X_train_iterative_imp = impute_missing_df_iterative(
    X_train,
    min_value=0,
    missing_values=np.nan,
    random_state=42
    )

X_train_iterative_imp.head()

	Pclass	IsMale	Age	SibSp	Parch	Fare	Embarked_Cherbourg	Embarked_Queenstown	Embarked_Southampton
517	3.0	1.0	26.458273	0.0	0.0	24.1500	0.0	1.0	0.0
792	3.0	0.0	0.000000	8.0	2.0	69.5500	0.0	0.0	1.0
472	2.0	0.0	33.000000	1.0	2.0	27.7500	0.0	0.0	1.0
483	3.0	0.0	63.000000	0.0	0.0	9.5875	0.0	0.0	1.0
9	2.0	0.0	14.000000	1.0	0.0	30.0708	1.0	0.0	0.0

Let’s just look at the values for those rows that previously had missing values in ‘age’.

X_train_iterative_imp.loc[indices_missing_age].head()

	Pclass	IsMale	Age	SibSp	Parch	Fare	Embarked_Cherbourg	Embarked_Queenstown	Embarked_Southampton
517	3.0	1.0	26.458273	0.0	0.0	24.1500	0.0	1.0	0.0
792	3.0	0.0	0.000000	8.0	2.0	69.5500	0.0	0.0	1.0
420	3.0	1.0	26.157474	0.0	0.0	7.8958	1.0	0.0	0.0
95	3.0	1.0	27.785451	0.0	0.0	8.0500	0.0	0.0	1.0
495	3.0	1.0	26.065750	0.0	0.0	14.4583	1.0	0.0	0.0

Let’s compare this new dataframe with the original.

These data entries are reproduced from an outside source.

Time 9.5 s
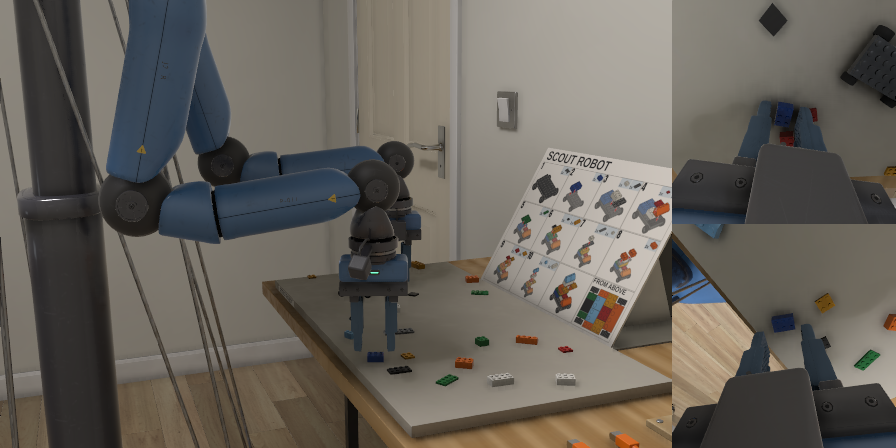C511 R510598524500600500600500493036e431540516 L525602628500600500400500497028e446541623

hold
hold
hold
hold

fig, (ax1, ax2, ax3) = plt.subplots(1, 3, figsize=(15, 6), sharey=True)
X_train['Age'].hist(ax=ax1, density=True)
X_train_mean_imp['Age'].hist(ax=ax2, density=True)
X_train_iterative_imp['Age'].hist(ax=ax3, density=True)
ax1.set_title('Original Column')
ax2.set_title('Mean Imputation')
ax3.set_title('Iterative Imputation')

Text(0.5, 1.0, 'Iterative Imputation')

Let’s overlay the original data distribution to compare the approaches.

fig, (ax1, ax2) = plt.subplots(1, 2, figsize=(15, 6), sharey=True)
X_train_mean_imp['Age'].hist(ax=ax1, density=True)
X_train_iterative_imp['Age'].hist(ax=ax2, density=True)
X_train['Age'].hist(ax=ax1, alpha=0.3, color="red", density=True)
X_train['Age'].hist(ax=ax2, alpha=0.3, color="red", density=True)
ax1.set_title('Mean Imputation')
ax2.set_title('Iterative Imputation')

Text(0.5, 1.0, 'Iterative Imputation')

32 Next Steps

Remember we split out our training and testing data - so we would need to repeat this process on our validation and testing datasets.

Sklearn pipelines can make it easier to apply the imputation steps and avoid data leakage.